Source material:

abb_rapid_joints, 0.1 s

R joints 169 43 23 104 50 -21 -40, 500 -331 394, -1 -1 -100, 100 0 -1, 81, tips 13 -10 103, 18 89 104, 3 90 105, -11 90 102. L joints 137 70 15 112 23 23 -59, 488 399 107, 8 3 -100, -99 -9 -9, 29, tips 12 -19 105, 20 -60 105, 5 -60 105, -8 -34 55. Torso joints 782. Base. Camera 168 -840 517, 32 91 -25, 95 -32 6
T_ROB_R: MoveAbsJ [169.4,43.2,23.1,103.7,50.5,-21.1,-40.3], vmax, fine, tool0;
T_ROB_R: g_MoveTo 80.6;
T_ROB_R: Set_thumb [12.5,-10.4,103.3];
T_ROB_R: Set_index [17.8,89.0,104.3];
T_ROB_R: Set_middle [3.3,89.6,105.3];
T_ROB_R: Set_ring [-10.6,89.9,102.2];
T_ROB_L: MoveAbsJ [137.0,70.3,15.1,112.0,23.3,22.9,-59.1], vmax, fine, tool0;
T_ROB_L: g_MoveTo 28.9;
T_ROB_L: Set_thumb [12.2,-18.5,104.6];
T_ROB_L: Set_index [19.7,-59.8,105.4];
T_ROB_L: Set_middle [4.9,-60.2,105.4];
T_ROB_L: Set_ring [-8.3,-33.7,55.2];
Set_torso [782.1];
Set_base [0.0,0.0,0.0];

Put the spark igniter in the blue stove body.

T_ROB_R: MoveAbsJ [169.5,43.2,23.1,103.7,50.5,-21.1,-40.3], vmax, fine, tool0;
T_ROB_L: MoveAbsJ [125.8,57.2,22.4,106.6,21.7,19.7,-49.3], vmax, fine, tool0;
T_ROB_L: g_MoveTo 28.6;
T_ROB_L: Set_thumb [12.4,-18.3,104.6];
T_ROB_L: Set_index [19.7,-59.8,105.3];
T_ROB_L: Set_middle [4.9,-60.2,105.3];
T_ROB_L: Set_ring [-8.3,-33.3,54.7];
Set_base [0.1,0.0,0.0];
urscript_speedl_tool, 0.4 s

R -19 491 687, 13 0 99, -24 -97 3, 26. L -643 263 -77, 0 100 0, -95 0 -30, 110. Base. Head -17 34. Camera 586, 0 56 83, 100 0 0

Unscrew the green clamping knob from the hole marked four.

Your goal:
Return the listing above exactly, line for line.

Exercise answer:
abb_rapid_joints, 0.1 s

R joints 169 43 23 104 50 -21 -40, 500 -331 394, -1 -1 -100, 100 0 -1, 81, tips 13 -10 103, 18 89 104, 3 90 105, -11 90 102. L joints 137 70 15 112 23 23 -59, 488 399 107, 8 3 -100, -99 -9 -9, 29, tips 12 -19 105, 20 -60 105, 5 -60 105, -8 -34 55. Torso joints 782. Base. Camera 168 -840 517, 32 91 -25, 95 -32 6
T_ROB_R: MoveAbsJ [169.4,43.2,23.1,103.7,50.5,-21.1,-40.3], vmax, fine, tool0;
T_ROB_R: g_MoveTo 80.6;
T_ROB_R: Set_thumb [12.5,-10.4,103.3];
T_ROB_R: Set_index [17.8,89.0,104.3];
T_ROB_R: Set_middle [3.3,89.6,105.3];
T_ROB_R: Set_ring [-10.6,89.9,102.2];
T_ROB_L: MoveAbsJ [137.0,70.3,15.1,112.0,23.3,22.9,-59.1], vmax, fine, tool0;
T_ROB_L: g_MoveTo 28.9;
T_ROB_L: Set_thumb [12.2,-18.5,104.6];
T_ROB_L: Set_index [19.7,-59.8,105.4];
T_ROB_L: Set_middle [4.9,-60.2,105.4];
T_ROB_L: Set_ring [-8.3,-33.7,55.2];
Set_torso [782.1];
Set_base [0.0,0.0,0.0];

Put the spark igniter in the blue stove body.

T_ROB_R: MoveAbsJ [169.5,43.2,23.1,103.7,50.5,-21.1,-40.3], vmax, fine, tool0;
T_ROB_L: MoveAbsJ [125.8,57.2,22.4,106.6,21.7,19.7,-49.3], vmax, fine, tool0;
T_ROB_L: g_MoveTo 28.6;
T_ROB_L: Set_thumb [12.4,-18.3,104.6];
T_ROB_L: Set_index [19.7,-59.8,105.3];
T_ROB_L: Set_middle [4.9,-60.2,105.3];
T_ROB_L: Set_ring [-8.3,-33.3,54.7];
Set_base [0.1,0.0,0.0];
urscript_speedl_tool, 0.4 s

R -19 491 687, 13 0 99, -24 -97 3, 26. L -643 263 -77, 0 100 0, -95 0 -30, 110. Base. Head -17 34. Camera 586, 0 56 83, 100 0 0

Unscrew the green clamping knob from the hole marked four.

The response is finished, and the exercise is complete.